Wasteland Express Delivery Service
- Designers: Jonathan Gilmour, Ben Pinchback, Matt Riddle
- Illustrators: Riccardo Burchielli, Josh Cappel, Scott Hartman, Jason D. Kingsley
- Publishers: Pandasaurus Games (2017)
- Players: 2-5
- Playing time: 90-120 minutes
- Chance: Moderate
- Age range: 14+
- Skills: Strategy, tactics, logic

= Wasteland Express Delivery Service =

Tabletop board game

Wasteland Express Delivery Service is a board game for 2 to 5 players published by Pandasaurus Games in 2017. Designed by Jon Gilmour, Matt Riddle, and Ben Pinchback, the players in the game are couriers in a post-apocalyptic wasteland, racing to complete deliveries across a scorched landscape faster than their opponents. Players obtain cargo, such as guns, food and water, through purchase or by taking them from raider trucks which periodically attack the players.

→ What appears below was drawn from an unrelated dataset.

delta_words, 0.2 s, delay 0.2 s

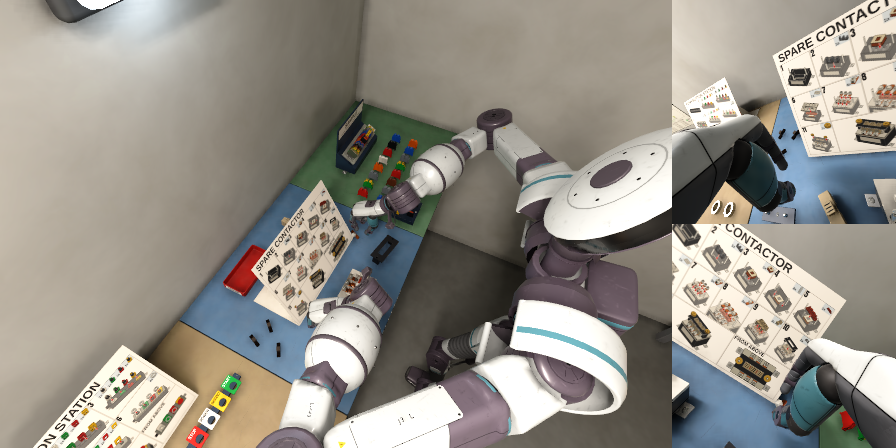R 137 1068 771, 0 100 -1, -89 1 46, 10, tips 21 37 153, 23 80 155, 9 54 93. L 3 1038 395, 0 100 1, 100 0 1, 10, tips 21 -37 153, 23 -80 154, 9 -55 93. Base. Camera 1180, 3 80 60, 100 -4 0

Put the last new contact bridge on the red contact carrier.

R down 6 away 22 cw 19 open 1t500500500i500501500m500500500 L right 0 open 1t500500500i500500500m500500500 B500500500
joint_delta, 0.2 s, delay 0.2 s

Players fulfill private contracts to obtain money and new upgrades to their truck's abilities, while the first player to complete three publicly available contracts, which range from digging up treasure to hauling a nuclear warhead across the country, wins the game.

== Gameplay ==

Players compete to deliver guns and other goods from one place to another across the post-apocalyptic landscape, completing deliveries, upgrading their trucks, and recruiting allies, while dealing with random events which happen each turn. Players can also battle raiders, make trades at outposts, and complete missions on behalf of different factions in the game.

Players have the choice of one of five available drivers to play, each of which has its own unique backstory, starting abilities, and rig. The game can be played in a campaign mode, which features story based scenarios.

Each round, players can take actions until they deplete their five action markers. If the player moves, they can move more with each subsequent action, creating momentum as long as they keep moving.